Hooks allow external shell commands to intercept tool execution at two points: before a tool runs (PreToolUse) and after it completes (PostToolUse). They're configured in settings.json and executed by the HookRunner.

Hook Lifecycle

Exit Code Semantics

Exit CodeMeaningEffect
0AllowTool proceeds; stdout captured as feedback
2DenyTool is blocked; stdout becomes the denial message
Any otherWarnTool proceeds; a warning is logged but execution continues
None (signal)WarnHook was killed by a signal; treated as a warning

Unix Convention

Exit code 2 for denial follows a Unix convention — it's the standard code for "misuse of shell builtins" and was chosen to be distinct from general errors (1).
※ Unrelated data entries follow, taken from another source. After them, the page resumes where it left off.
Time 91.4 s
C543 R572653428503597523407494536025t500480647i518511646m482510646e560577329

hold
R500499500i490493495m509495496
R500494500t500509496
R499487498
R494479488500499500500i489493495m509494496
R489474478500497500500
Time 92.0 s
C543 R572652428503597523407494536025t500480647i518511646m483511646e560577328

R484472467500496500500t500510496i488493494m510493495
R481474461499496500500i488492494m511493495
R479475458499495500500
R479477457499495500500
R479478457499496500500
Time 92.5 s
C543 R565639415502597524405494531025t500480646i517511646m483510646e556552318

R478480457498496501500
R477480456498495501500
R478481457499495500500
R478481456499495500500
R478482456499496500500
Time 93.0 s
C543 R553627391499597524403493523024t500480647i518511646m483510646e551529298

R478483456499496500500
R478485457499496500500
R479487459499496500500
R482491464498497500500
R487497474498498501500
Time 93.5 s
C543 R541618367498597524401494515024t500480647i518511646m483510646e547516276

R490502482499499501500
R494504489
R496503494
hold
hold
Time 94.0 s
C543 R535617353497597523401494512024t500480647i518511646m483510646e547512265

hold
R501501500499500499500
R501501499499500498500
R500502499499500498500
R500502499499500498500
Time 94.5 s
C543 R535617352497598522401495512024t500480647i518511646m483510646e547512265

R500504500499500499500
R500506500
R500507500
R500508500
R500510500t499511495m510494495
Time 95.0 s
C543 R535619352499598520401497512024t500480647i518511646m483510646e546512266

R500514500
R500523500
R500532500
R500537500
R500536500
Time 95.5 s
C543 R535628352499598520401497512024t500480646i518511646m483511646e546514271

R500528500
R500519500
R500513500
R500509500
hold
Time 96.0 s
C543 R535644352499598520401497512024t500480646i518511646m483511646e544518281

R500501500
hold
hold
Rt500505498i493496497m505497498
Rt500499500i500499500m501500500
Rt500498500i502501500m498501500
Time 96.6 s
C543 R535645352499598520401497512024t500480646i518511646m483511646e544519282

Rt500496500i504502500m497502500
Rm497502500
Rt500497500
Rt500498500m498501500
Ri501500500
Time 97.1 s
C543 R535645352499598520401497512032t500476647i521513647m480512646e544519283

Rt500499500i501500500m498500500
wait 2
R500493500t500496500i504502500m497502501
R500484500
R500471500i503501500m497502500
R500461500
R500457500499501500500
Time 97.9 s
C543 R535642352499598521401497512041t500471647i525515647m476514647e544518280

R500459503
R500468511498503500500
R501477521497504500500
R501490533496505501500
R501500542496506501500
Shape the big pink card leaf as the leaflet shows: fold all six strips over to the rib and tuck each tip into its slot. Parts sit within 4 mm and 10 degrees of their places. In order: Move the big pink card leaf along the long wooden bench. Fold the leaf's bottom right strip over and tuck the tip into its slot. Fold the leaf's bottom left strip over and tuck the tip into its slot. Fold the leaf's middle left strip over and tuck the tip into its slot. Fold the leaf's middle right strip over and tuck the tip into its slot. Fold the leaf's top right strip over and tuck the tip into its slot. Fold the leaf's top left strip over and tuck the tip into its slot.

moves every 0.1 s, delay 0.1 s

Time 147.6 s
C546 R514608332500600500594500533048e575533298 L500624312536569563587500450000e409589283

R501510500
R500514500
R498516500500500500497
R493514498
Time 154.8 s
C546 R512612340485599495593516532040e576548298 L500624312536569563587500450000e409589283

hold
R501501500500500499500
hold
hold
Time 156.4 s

This means a hook that crashes with exit code 1 will only produce a warning, not block the tool.

Environment Variables

Each hook process receives these environment variables:

VariableDescriptionExample
HOOK_EVENTEvent typePreToolUse or PostToolUse
HOOK_TOOL_NAMETool being invokedbash
HOOK_TOOL_INPUTRaw tool input JSON{"command":"ls"}
HOOK_TOOL_IS_ERRORWhether tool errored0 or 1
HOOK_TOOL_OUTPUTTool output (PostToolUse only)file1.txt\nfile2.txt

Additionally, a full JSON payload is piped to stdin:

json
{
  "hook_event_name": "PreToolUse",
  "tool_name": "bash",
  "tool_input": { "command": "ls" },
  "tool_input_json": "{\"command\":\"ls\"}",
  "tool_output": null,
  "tool_result_is_error": false
}

Dual Input Formats

The hook receives tool input in three ways: as HOOK_TOOL_INPUT env var, as parsed tool_input in the JSON stdin, and as raw tool_input_json in the JSON stdin. This gives hook authors flexibility in how they parse it.

Hook Configuration

Hooks are configured in the RuntimeHookConfig:

rust
pub struct RuntimeHookConfig {
    pre_tool_use: Vec<String>,   // Shell commands
    post_tool_use: Vec<String>,  // Shell commands
}

Each command string is executed via the system shell:

  • Unix: sh -lc "command"
  • Windows: cmd /C "command"

Multiple hooks can be registered for the same event. They run sequentially — if any PreToolUse hook returns exit code 2, subsequent hooks are skipped and the tool is denied.

Feedback Merging

Hook stdout is captured and merged into the tool result:

  1. PreToolUse feedback is prepended to the tool output
  2. PostToolUse feedback is appended
  3. If both hooks provide feedback, the output becomes:
[tool output]

Hook feedback:
[pre hook message]

Hook feedback:
[post hook message]

If a PostToolUse hook denies (exit 2), the feedback is labeled Hook feedback (denied): and the result is marked as an error.

Example: Blocking Dangerous Commands

bash
# .claude/settings.json
{
  "hooks": {
    "PreToolUse": [
      "if echo \"$HOOK_TOOL_INPUT\" | grep -q 'rm -rf'; then echo 'Blocked: destructive command'; exit 2; fi"
    ]
  }
}

This hook checks if a bash command contains rm -rf and blocks it with exit code 2.